NHPCO and HAN Help Ensure Provider Concerns are Heard on The Hill and at CMS

(Alexandria, VA) – More than 70 hospice and palliative care advocates from across the country met with over 130 congressional offices last week to discuss key legislative and regulatory priorities for ensuring and expanding access to hospice and palliative care. The meetings were part of Hospice Action Week, hosted in Washington, DC by the National Hospice and Palliative Care Organization (NHPCO) and its advocacy affiliate, the Hospice Action Network (HAN).

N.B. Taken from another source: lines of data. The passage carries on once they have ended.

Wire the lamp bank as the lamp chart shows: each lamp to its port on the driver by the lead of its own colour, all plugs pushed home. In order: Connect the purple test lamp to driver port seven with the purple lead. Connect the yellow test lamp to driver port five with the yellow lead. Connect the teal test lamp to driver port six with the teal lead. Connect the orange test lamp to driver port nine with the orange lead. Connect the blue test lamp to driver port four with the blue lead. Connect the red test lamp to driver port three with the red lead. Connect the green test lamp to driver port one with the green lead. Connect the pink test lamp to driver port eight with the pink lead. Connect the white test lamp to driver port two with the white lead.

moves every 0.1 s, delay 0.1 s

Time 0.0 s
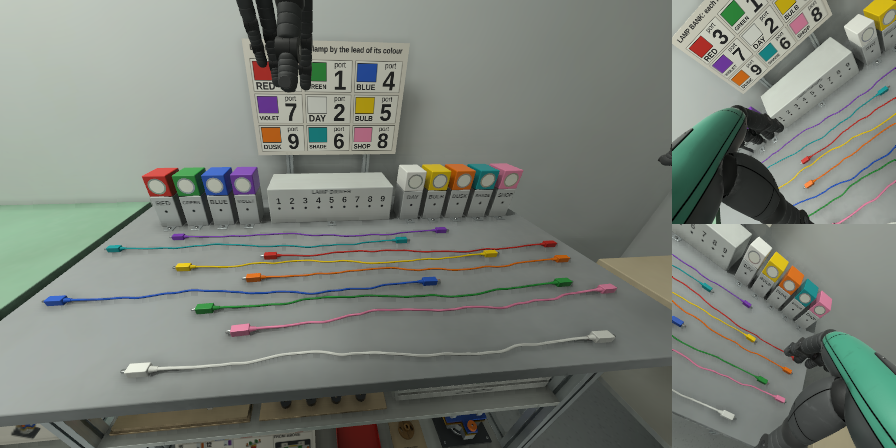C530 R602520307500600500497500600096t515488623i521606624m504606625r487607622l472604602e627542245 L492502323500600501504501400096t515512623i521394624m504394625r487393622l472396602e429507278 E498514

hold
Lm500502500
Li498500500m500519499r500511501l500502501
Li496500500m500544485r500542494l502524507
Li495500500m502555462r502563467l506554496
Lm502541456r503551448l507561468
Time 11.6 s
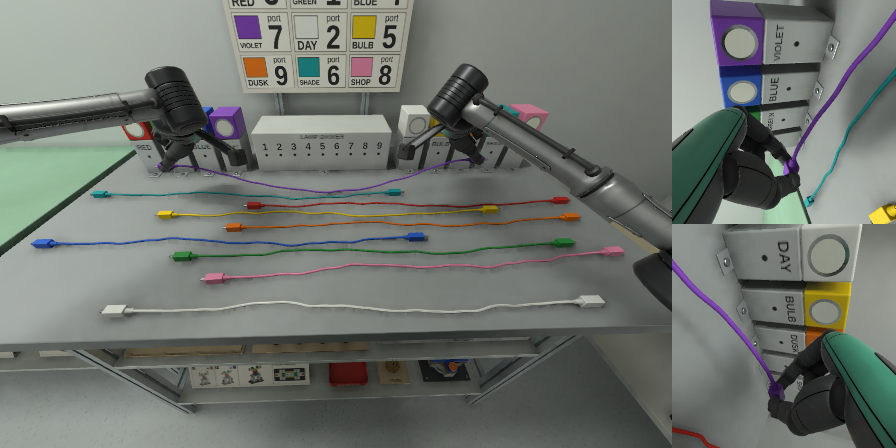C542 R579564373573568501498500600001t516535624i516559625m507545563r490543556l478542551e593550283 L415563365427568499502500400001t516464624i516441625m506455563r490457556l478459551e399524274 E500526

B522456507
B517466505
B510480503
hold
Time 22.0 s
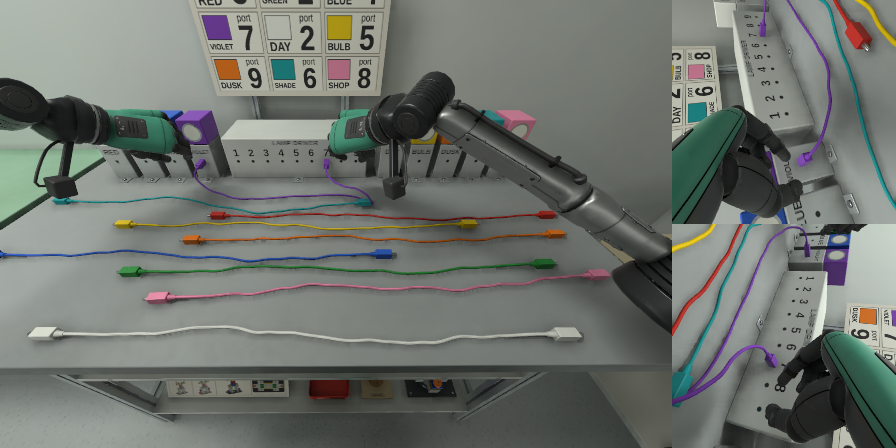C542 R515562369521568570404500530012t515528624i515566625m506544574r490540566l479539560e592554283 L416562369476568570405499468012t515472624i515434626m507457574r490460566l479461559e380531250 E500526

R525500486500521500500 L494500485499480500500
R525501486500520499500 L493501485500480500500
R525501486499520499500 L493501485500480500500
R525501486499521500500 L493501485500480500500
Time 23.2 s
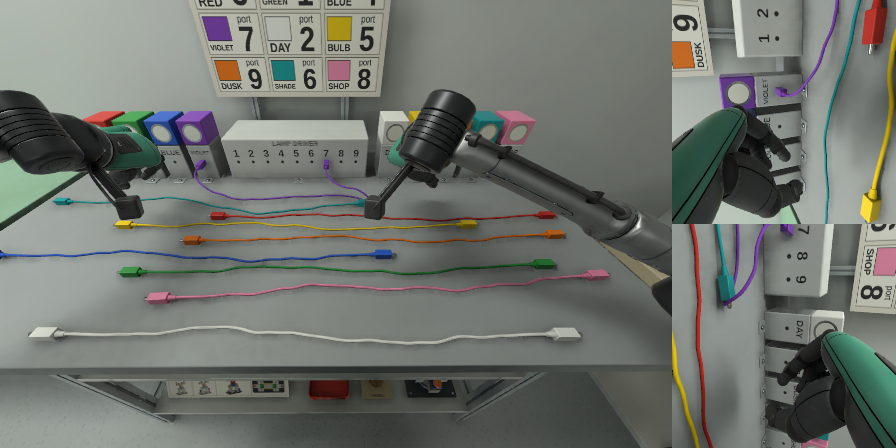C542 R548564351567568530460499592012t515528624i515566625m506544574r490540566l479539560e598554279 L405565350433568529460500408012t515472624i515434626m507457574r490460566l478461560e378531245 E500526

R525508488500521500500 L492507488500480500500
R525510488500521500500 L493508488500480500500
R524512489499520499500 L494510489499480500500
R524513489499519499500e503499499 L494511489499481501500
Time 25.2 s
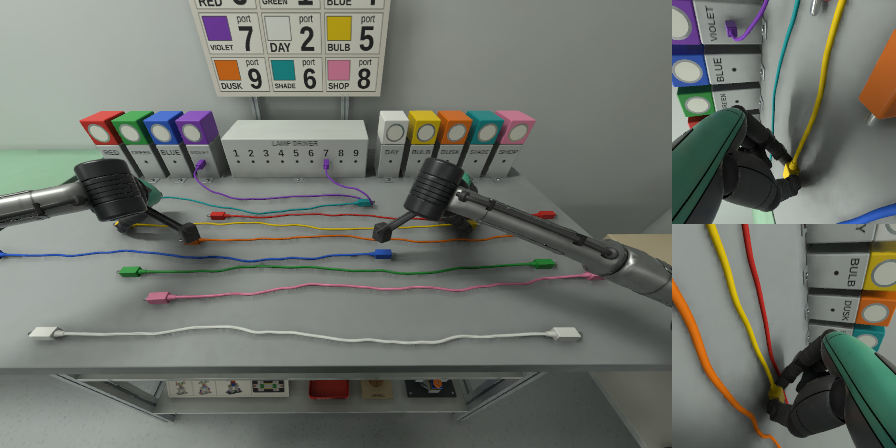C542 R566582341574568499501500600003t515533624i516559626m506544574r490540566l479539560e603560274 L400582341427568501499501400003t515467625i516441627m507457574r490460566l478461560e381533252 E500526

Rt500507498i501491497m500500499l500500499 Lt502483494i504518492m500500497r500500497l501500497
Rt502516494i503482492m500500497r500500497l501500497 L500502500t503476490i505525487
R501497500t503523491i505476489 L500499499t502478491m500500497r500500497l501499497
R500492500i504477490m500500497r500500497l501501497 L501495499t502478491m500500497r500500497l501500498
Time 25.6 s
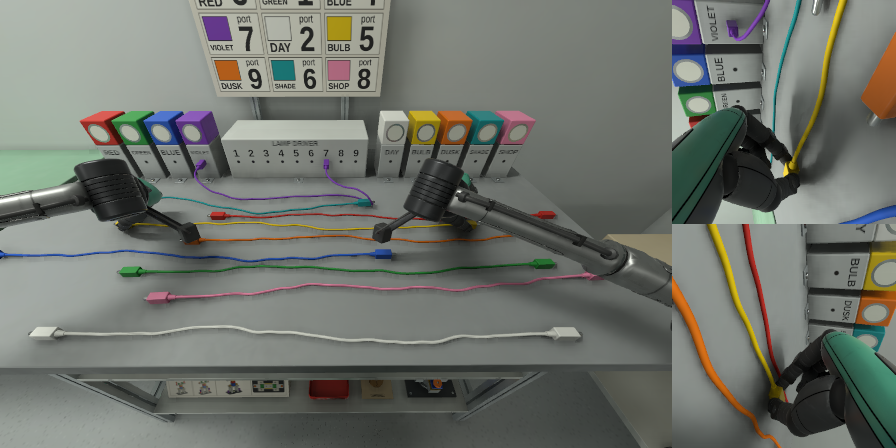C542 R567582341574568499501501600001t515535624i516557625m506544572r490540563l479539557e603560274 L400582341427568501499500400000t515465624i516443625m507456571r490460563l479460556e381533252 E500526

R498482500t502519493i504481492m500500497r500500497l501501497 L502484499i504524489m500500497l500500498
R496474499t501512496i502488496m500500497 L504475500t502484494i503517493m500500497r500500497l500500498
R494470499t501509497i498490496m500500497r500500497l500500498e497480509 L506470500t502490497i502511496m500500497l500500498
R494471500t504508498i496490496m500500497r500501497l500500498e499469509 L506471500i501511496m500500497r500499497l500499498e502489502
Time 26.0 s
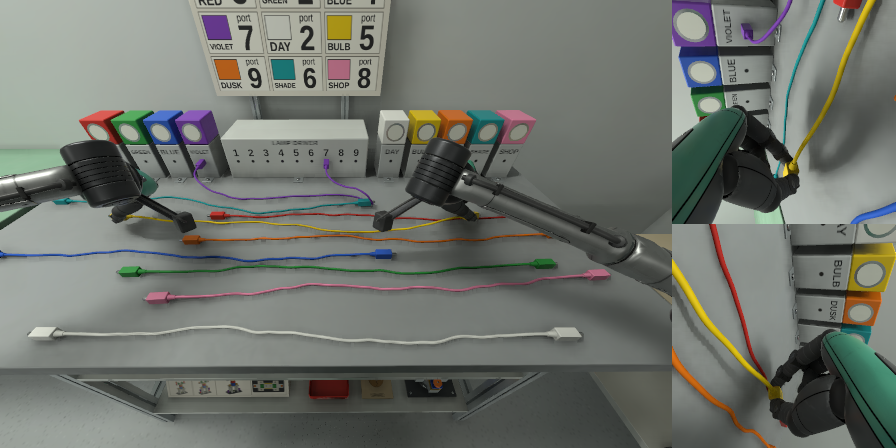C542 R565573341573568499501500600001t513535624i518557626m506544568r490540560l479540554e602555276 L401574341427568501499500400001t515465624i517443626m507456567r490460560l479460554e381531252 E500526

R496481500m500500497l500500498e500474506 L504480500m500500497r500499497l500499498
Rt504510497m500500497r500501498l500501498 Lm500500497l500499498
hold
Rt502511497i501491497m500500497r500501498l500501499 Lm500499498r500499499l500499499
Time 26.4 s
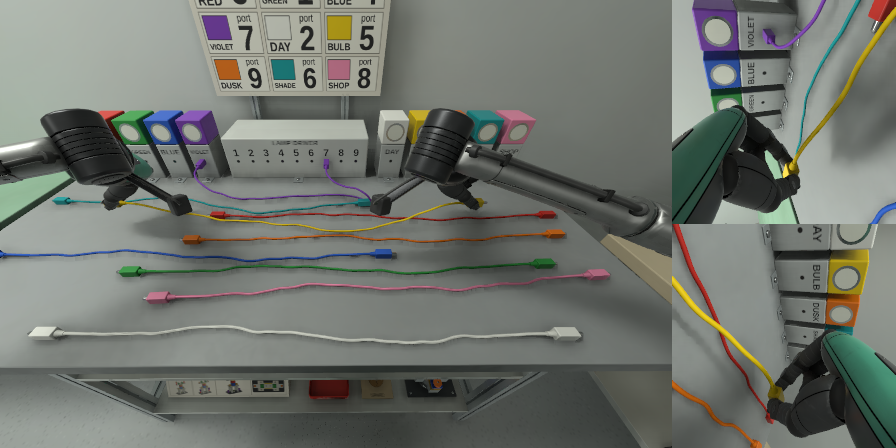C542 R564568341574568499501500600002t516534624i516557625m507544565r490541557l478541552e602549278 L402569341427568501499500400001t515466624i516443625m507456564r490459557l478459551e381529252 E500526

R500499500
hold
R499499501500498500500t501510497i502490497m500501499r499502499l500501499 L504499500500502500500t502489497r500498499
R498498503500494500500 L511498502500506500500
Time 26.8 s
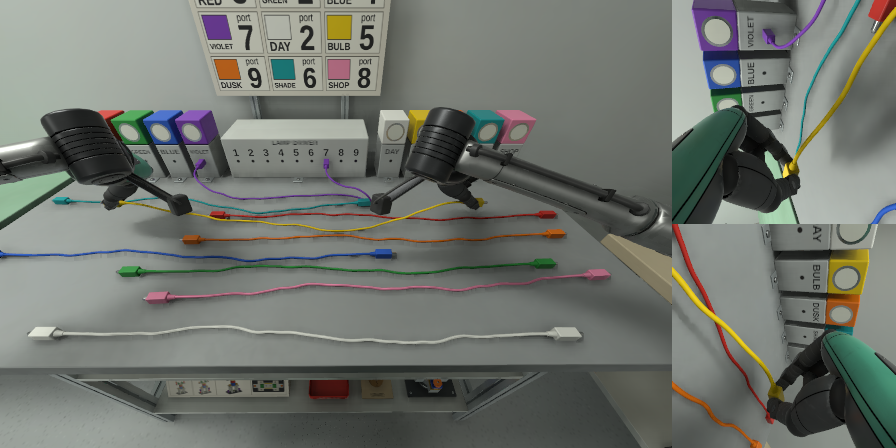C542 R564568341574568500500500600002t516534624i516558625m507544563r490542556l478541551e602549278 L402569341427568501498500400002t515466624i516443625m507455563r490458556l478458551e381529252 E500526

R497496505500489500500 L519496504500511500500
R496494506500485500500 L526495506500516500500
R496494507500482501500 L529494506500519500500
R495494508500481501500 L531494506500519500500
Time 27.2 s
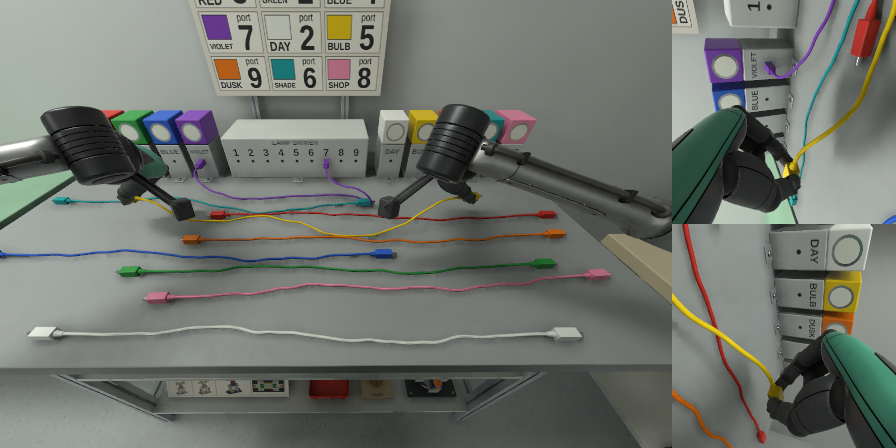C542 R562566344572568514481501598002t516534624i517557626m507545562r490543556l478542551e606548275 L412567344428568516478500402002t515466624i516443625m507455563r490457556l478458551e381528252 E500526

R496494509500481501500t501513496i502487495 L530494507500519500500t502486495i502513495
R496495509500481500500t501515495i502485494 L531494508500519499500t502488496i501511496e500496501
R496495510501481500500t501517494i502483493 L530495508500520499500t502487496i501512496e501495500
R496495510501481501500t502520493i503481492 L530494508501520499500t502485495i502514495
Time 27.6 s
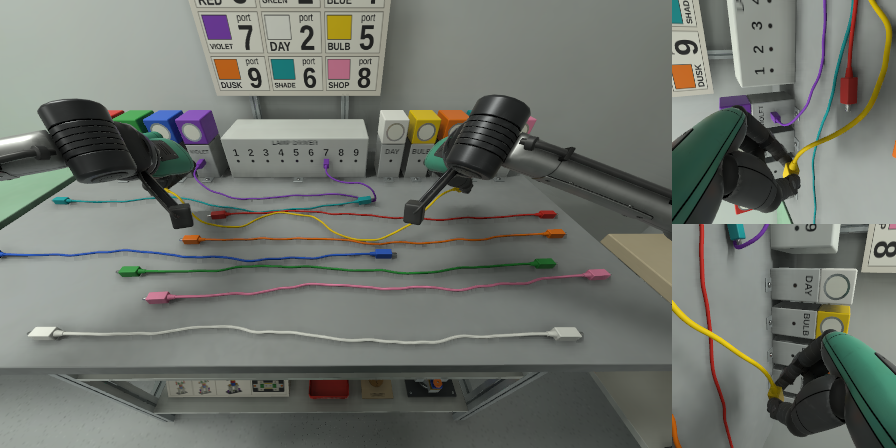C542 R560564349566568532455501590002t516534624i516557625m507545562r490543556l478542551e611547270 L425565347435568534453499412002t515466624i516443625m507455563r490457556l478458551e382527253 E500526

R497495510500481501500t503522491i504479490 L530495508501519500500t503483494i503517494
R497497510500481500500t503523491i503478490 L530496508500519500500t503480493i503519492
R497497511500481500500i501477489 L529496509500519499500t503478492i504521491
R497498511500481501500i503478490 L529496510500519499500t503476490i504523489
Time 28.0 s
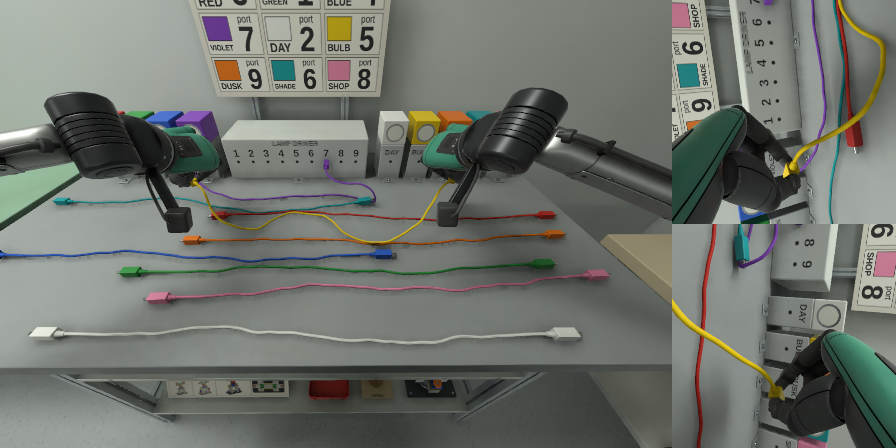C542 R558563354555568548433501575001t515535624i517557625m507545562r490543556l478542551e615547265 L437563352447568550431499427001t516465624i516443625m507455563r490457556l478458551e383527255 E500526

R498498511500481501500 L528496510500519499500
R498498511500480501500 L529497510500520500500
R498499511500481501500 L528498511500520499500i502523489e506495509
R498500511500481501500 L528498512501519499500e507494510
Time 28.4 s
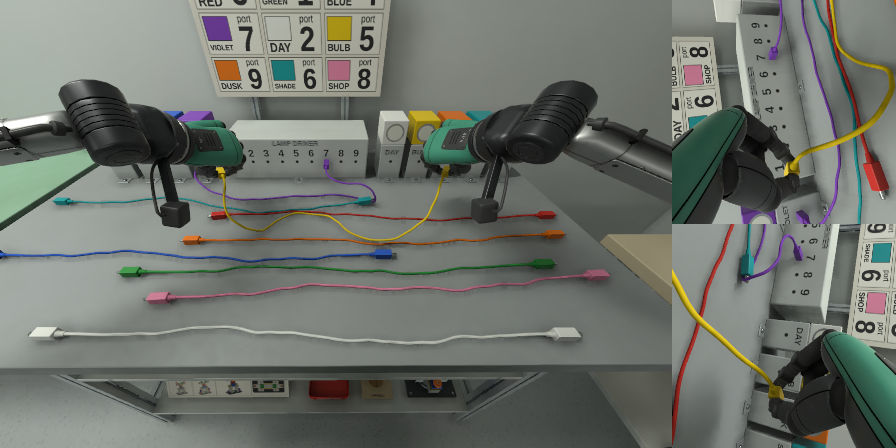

These congressional advocacy actions came a week after NHPCO filed detailed comments on the Centers for Medicare and Medicaid Services’ (CMS) Fiscal Year (FY) 2024 Hospice Wage Index and Quality Reporting Proposed Rule, demonstrating the importance of both legislative and regulatory advocacy for protecting and improving hospice and palliative care. In addition to the full comments, a summary of NHPCO’s recommendations on the proposed rule is available on its website.

The congressional meetings and the FY 2024 comment letter addressed key issues impacting the hospice and palliative care community, including:

Reimbursement: For providers to continue delivering hospice care that Americans increasingly choose, and which has been recently demonstrated to improve patient and family outcomes while saving money, Medicare reimbursement must support delivery of those services. Reimbursement was a focus of both the comments on the FY 2024 Hospice Wage Index proposed rule and Hospice Action Week. Noting that the hospice market basket calculation used to predetermine hospice reimbursements ahead of each fiscal year has resulted in rates that have not kept up with actual market basket increases, NHPCO recommended that CMS use its special exception and adjustment authority to make a one-time retrospective adjustment of 3.7% for the combined FY 2021 and FY 2022 market baskets, in addition to the FY 2024 market basket adjustment of 2.8%, to ensure Medicare payments more accurately reflect the cost of providing hospice care today.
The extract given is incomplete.